Table tennis, hot-desking are so 2019. Offices are changing again
Table tennis is out and private rooms are back in. As working patterns stabilise after the disruption of the COVID-19 pandemic, employers are responding by redesigning workspaces for an era in which people spend less time in the office, but use it for more specific tasks than before.
Engineering consultancy Arup, building a workspace in Dexus’ 123 Albert Street tower in Brisbane, is cutting back floor area dedicated to individual desks to 30 per cent, compared with a 40 per cent to 45 per cent average in its offices before the pandemic.
The firm will complete the build in December before moving its 450 Brisbane staff into the workplace that focuses on providing private working space and structured collaboration areas, reflecting the ways of working that emerged during the pandemic.
“What we’re trying to do is create the best of both worlds in the office,” principal and Queensland leader Lloyd Twomey said.
Hot desk-style activity-based work is out. Random collaboration from having large numbers of people in a shared space – or playing games such as table tennis – is an aspiration left behind in 2019. And Arup is not unique among workplaces responding to the needs of a post-pandemic world.
Design firm Hassell, which has since 2020 been surveying office workers globally, found in its latest annual research that only 23 per cent of people in Australia felt they had enough space to focus, and only 35 per cent said they had enough space to collaborate.
The change had been felt most acutely in tech companies, where employers in Australia and the US went heavily into so-called highly amenitised spaces, with lots of open-plan space promoting informal collaboration, Hassell head of research Daniel Davis said.
But even if employers in other sectors did not go as far down that road as tech companies, they were finding themselves with office facilities that did not reflect workplace patterns established after the pandemic, Dr Davis said.
“We’re at an interesting point in terms of evolution of the workplace,” he told The Australian Financial Review.
“We’ve changed a lot of policies, but the workplace itself is still a bit stuck in the past. The next five years of workplace is going to be trying to align those two things.”
Table tennis tables were one example of a pre-pandemic office feature that was now less relevant to current ways of work, Dr Davis said.
“That’s an example of amenity intended for people to be there together, but if one of them’s away, it doesn’t make as much sense,” he said.
Mixed results for office values
The idea that workplaces need to change again may make landlords faint, but the findings do point to a stabilising of office-use patterns for the first time since the disruption of the pandemic.
The pre-pandemic norm of five days a week in the office, which slumped as COVID-19 hit, has levelled out. Hassell’s latest survey shows the proportion of people back in the office full-time at between 42 and 50 per cent and hybrid workers at between 30 and 45 per cent globally.
While the number of people surveyed changed – this time the design firm quizzed 2500 office workers in the US, UK, Singapore, Hong Kong and Australia, compared with 3500 last year – the numbers in this year’s report, titled The Big Calm, reflected behaviour seen last year, Dr Davis said.

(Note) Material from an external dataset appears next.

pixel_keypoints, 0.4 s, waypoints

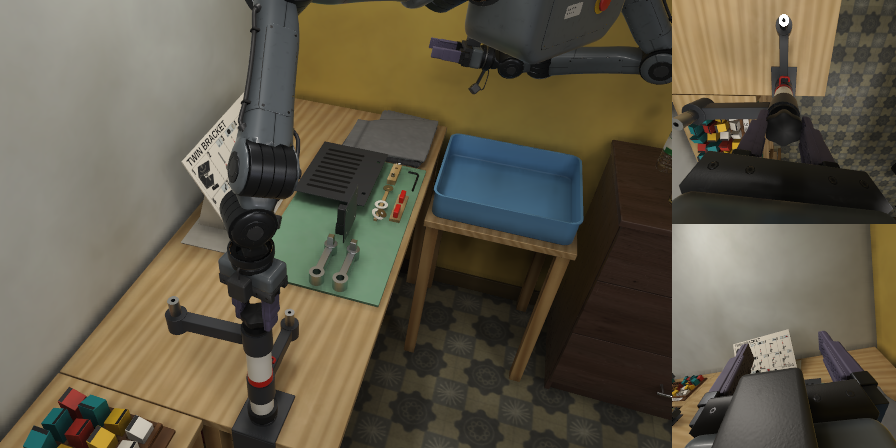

But even while office use patterns are stabilising, office values are mixed. Australia’s CBD office values have fallen an average 22 per cent from their pre-pandemic peak, MSCI figures last week showed, and the pace of recovery is mixed.
“If we were going to buy here, I would go again on Sydney,” Louise Kavanagh, chief investment officer of US-based investor Nuveen and head of its Asia Pacific operations, said in an interview last week.
“By and large across Sydney and Melbourne, 200 basis points have come off office [cap rates, reflecting a fall in value as yields have widened].”
But while central Sydney values had largely stabilised, Melbourne office values, affected by factors such as the foreign owner land tax that will kick in from next year, were still likely to fall, Ms Kavanagh said.
“Do I need another 100 [basis point widening of cap rate in Melbourne]? Maybe. I think we’ve got to wait.”
But the stabilisation of usage patterns is giving employers and landlords confidence to go ahead with plans that, in the case of Arup’s Hassell-designed Brisbane office, started forming before COVID-19 hit.
The firm is taking 4000 square metres on levels 26 and 27 of the Albert Street tower, down from the 5000 square metres it occupies at the CapitaLand Ascendas REIT’s 108 Wickham Street building.
As it cuts down on workstations, it is increasing the number of one- to two-person rooms for people to concentrate or make calls. Arup will also test what it calls hyperfocused speakers, allowing people in an open room to make conference calls without disrupting others around them.
“We were struggling a bit in the early days to know what the future of the office looked like,” Mr Twomey said.
“Had we done it in 2022, we would have been very nervous. There is a desire for people to want to use the office, not necessarily five days a week, but they want to use it in the best way they can. We need to provide what they need to come in.”